Azoulay Élie, Thiéry Guillaume, Chevret Sylvie, Moreau Delphine, Darmon Michaël, Bergeron Anne, Yang Kun, Meignin Véronique, Ciroldi Magali, Le Gall Jean-Roger, Tazi Abdellatif, Schlemmer Benoît
From Medical Intensive Care Unit, Biostatistics Department, Respiratory Department, Department of Pathology, Saint-Louis Hospital and Paris 7 University. Assistance Publique, Hôpitaux de Paris, France.
Medicine (Baltimore). 2004 Nov;83(6):360-370. doi: 10.1097/01.md.0000145370.63676.fb.
Acute respiratory failure (ARF) in patients with cancer is frequently a fatal event. To identify factors associated with survival of cancer patients admitted to an intensive care unit (ICU) for ARF, we conducted a prospective 5-year observational study in a medical ICU in a teaching hospital in Paris, France. The patients were 203 cancer patients with ARF mainly due to infectious pneumonia (58%), but also noninfectious pneumonia (9%), congestive heart failure (12%), and no identifiable cause (21%). We measured clinical characteristics and ICU and hospital mortality rates.ICU mortality was 44.8% and hospital mortality was 47.8%. Noninvasive mechanical ventilation was used in 79 (39%) patients and conventional mechanical ventilation in 114 (56%), the mortality rates being 48.1% and 75.4%, respectively. Among the 14 patients with late noninvasive mechanical ventilation failure (>48 hours), only 1 survived. The mortality rate was 100% in the 19 noncardiac patients in whom conventional mechanical ventilation was started after 72 hours. By multivariable analysis, factors associated with increased mortality were documented invasive aspergillosis (odds ratio [OR], 2.13; 95% confidence intervals [CI], 1.05-14.74), no definite diagnosis (OR, 3.85; 95% CI, 1.26-11.70), vasopressors (OR, 3.19; 95% CI, 1.28-7.95), first-line conventional mechanical ventilation (OR, 8.75; 95% CI, 2.35-35.24), conventional mechanical ventilation after noninvasive mechanical ventilation failure (OR, 17.46; 95% CI, 5.04-60.52), and late noninvasive mechanical ventilation failure (OR, 10.64; 95% CI, 1.05-107.83).
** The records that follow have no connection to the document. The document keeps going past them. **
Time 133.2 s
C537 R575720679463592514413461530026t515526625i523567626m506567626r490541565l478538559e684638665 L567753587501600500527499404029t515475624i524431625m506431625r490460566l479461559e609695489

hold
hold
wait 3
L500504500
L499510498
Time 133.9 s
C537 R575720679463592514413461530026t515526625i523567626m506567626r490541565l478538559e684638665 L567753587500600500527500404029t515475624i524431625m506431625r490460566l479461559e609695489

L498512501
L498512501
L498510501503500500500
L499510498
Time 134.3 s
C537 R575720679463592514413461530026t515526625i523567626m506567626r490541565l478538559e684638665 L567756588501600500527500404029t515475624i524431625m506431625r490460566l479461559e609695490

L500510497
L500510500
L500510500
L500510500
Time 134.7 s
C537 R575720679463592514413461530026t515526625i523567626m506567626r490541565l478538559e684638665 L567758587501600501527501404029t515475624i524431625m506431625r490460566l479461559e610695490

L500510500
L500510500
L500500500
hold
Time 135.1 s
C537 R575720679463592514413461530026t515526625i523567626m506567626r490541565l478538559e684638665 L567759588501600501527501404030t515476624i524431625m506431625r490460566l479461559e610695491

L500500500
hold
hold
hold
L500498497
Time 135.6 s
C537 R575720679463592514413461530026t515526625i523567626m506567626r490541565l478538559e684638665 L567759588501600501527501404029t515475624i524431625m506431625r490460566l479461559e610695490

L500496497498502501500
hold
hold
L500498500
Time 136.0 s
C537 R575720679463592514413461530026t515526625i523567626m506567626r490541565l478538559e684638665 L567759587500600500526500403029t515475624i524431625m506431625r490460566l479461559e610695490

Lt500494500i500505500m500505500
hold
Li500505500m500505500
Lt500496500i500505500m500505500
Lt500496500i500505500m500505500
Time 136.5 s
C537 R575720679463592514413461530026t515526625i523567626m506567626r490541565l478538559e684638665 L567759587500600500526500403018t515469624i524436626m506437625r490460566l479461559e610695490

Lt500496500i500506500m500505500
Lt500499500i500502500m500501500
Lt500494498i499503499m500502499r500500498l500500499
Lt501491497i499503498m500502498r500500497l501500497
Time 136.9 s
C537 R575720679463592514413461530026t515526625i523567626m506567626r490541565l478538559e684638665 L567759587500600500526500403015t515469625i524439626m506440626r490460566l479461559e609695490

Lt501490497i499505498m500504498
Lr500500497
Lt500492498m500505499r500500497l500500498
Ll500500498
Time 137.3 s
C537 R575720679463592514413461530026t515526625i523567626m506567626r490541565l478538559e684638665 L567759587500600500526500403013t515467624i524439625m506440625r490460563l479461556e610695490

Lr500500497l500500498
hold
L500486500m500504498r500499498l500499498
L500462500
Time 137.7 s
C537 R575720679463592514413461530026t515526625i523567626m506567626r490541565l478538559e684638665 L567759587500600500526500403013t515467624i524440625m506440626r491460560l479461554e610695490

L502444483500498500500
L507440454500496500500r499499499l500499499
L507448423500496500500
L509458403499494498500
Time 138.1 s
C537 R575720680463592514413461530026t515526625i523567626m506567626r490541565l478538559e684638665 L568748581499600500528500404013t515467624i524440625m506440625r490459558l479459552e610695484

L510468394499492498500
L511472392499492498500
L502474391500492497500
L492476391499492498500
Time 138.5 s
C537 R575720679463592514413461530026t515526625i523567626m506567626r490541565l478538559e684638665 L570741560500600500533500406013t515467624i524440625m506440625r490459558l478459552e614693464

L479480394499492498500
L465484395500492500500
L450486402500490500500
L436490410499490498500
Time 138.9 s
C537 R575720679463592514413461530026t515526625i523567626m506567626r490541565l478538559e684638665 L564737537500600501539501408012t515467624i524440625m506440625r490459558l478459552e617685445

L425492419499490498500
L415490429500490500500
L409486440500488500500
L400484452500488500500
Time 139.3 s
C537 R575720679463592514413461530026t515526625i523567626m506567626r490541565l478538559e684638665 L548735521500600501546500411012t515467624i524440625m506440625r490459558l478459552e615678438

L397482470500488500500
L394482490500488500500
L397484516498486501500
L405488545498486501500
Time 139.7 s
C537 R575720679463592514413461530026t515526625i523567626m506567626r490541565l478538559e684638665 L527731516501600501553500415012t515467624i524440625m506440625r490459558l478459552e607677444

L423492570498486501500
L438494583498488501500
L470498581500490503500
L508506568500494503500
Hospital mortality was lower in patients with cardiac pulmonary edema (OR, 0.16; 95% CI, 0.03-0.72). Survival gains achieved in critically ill cancer patients in recent years extend to patients requiring ventilatory assistance. The impact of conventional mechanical ventilation on survival depends on the time from ICU admission to conventional mechanical ventilation and on the patient's response to noninvasive mechanical ventilation.
癌症患者的急性呼吸衰竭(ARF)往往是致命事件。为了确定入住重症监护病房(ICU)治疗ARF的癌症患者的生存相关因素,我们在法国巴黎一家教学医院的内科ICU进行了一项为期5年的前瞻性观察研究。患者为203例患有ARF的癌症患者,主要病因是感染性肺炎(58%),但也有非感染性肺炎(9%)、充血性心力衰竭(12%)以及病因不明(21%)。我们测量了临床特征以及ICU和医院死亡率。ICU死亡率为44.8%,医院死亡率为47.8%。79例(39%)患者使用了无创机械通气,114例(56%)患者使用了传统机械通气,死亡率分别为48.1%和75.4%。在14例无创机械通气失败较晚(>48小时)的患者中,仅1例存活。在19例非心脏疾病患者中,72小时后开始使用传统机械通气,死亡率为100%。通过多变量分析,与死亡率增加相关的因素包括确诊的侵袭性曲霉病(比值比[OR],2.13;95%置信区间[CI],1.05 - 14.74)、未明确诊断(OR,3.85;95% CI,1.26 - 11.70)、使用血管活性药物(OR,3.19;95% CI,1.28 - 7.95)、一线使用传统机械通气(OR,8.75;95% CI,2.35 - 35.24)、无创机械通气失败后使用传统机械通气(OR,17.46;95% CI,5.04 - 60.52)以及无创机械通气失败较晚(OR,10.64;95% CI,1.05 - 107.83)。心源性肺水肿患者的医院死亡率较低(OR,0.16;95% CI,0.03 - 0.72)。近年来危重症癌症患者生存率的提高也适用于需要通气支持的患者。传统机械通气对生存的影响取决于从入住ICU到开始使用传统机械通气的时间以及患者对无创机械通气的反应。